Mariana Bernárdez
Se pensaría que con la edad se logra una mayor serenidad y que el arrepentimiento es una cura en desuso, pero lo cierto es que el corazón se vuelve más frágil, tropieza fracturando su pulso y gana el cansancio de la arritmia. Es en ese momento cuando la confusión y las coordenadas del cielo no bastan para apresar la fidelidad del hecho, que se hace presente el artilugio que despliega la historia: lo insignificante como detonador de la pasión. O quizá sea al revés, la pasión es un tajo que arroja por los aires la ventura de la esquirla, ésa que se encaja en un costado para punzar y confundir.
Así, la dolencia bien hallada es nostalgia y extrañamiento: astronomía de lo no recuperado que termina por borrarse en lo nimio y que reverbera como imagen en velo. Tenerse es un regalo preciado que dura una brevedad mientras se es manantial para los otros, ¿cómo no dolerse en su ausencia si el latido brota ante la luz de su boca y miles de pájaros dejan su huella al ras de un imaginario delirio? Tarde plomiza de frío entre el ramaje de un éxodo donde el silencio es liminal descenso y la simple creencia es capaz de engañar la congoja de la entraña para dar en gracia el regocijo del aliento.
Tanto amor cuando se distancia deja un vacío difícil de lidiar, porque la lidia es inevitable cuando la línea y el centro son tránsito por lo terrible, en tanto que nunca se ve quien acecha y tan sólo se escucha su resoplido. Entonces pesa el corazón porque tiene que pesar como si en ese gravitar fuese posible tocar el anverso de la penumbra, regocijarse en el hallazgo de la miríada que amplía el porvenir, porque el amor, si lo es de verdad, nos ofrenda el don preciado del tiempo en su fluir (Véase al respecto Dos fragmentos sobre el amor, de María Zambrano).
Paradoja del punto de fuga que quisiera apresar la irrupción de su movimiento, vaivén que repite el gesto de escribir: no hay arte más herida que el de la palabra ejecutándose en ritmo. He aquí la zozobra: si pronuncio árbol no digo ceniza, y la tarde, sin el amarre de la sílaba, se deslía en el incienso que es el vaho de un infinito constantemente descreído. Desmemoria de la desierta tierra, del rezo fallido, de la sombra de una caída sin mancha ni culpa. Si se encontrara ese sonido inicial capaz de aliviar el vestigio y la ruina, ese ulular que brota de la selva enseñoreándose en su inmensidad y extendiéndose por derredor del horizonte, qué insignificante sería el temblor de quien construye su historia a salto de vacío, entre lo que vive y el deseo incumplido, entre la llaga y la cicatriz, entre la esperanza y el pasmo.
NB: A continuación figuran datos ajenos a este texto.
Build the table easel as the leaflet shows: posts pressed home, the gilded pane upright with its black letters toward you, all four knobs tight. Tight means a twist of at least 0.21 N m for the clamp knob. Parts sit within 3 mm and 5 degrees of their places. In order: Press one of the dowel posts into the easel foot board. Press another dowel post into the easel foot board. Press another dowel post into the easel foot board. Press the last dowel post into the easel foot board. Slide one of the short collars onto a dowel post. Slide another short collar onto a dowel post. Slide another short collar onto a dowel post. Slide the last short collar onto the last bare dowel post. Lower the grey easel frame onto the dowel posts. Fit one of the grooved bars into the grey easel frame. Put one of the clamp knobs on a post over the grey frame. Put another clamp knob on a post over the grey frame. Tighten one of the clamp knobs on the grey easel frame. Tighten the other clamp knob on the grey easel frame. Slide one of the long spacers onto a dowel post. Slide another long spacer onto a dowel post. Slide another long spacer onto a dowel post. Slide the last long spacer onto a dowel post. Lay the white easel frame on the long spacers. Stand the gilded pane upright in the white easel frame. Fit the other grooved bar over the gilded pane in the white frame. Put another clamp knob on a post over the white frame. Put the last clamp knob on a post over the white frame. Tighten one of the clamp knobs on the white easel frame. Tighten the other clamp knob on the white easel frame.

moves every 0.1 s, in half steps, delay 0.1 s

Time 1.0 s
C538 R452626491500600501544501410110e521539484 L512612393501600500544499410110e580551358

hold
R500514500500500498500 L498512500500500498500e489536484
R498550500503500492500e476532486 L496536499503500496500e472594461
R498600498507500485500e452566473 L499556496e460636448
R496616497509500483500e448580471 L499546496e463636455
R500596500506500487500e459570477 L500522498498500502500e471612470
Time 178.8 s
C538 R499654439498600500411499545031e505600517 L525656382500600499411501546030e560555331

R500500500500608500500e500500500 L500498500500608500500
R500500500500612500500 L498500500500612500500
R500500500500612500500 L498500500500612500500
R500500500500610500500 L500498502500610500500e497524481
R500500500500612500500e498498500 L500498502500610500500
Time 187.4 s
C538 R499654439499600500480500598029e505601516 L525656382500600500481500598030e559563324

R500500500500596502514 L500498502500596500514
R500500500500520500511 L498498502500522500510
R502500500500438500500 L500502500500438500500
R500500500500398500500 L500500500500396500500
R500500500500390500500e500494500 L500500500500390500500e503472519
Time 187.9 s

¿Para qué entonces el resquemor incierto de una retirada sin oriente? Vale más la miríada de aquello que surca la pérdida para encontrar un horizonte diverso al de la tristeza. Palabra que esquiva la amargura a fin de cerrar el umbral hacia lo oscuro porque todo pronunciar es proclive a la invocación, ¿quién por descuido quisiera ser habitado por un fuego que lo lleve a olvidar hasta el olvido mismo?
¿Qué pensamiento se puede articular? Desbordada la filigrana del compás, la emoción acusa y señala. Tal vez después de algunos días, con suerte, el balbuceo y un cuerpo lacerado y avergonzado por una lastimadura que rebasa el entendimiento. Los ojos miran sedientos cualquier blanco donde reparar, el blanco que salva adentrándose e inaugurando su propio desierto, espejismo de una inocencia que se requiere recuperar de tanto saber su no existir. Blanco. Resplandor. Ceguera. Decían los antiguos que ese instante de desconocimiento anunciaba el brillo del ser, oscuridad como tránsito donde la caricia es la urdimbre hacia un claro donde apaciguarse de tanto relumbre y hallarse en el fondo de la cueva ante las sombras que son fuego: contorno de gacela que guía en su marcha hacia afuera. Asombro y regocijo. Fundación del hálito. El relámpago de la alegría es un don preciado.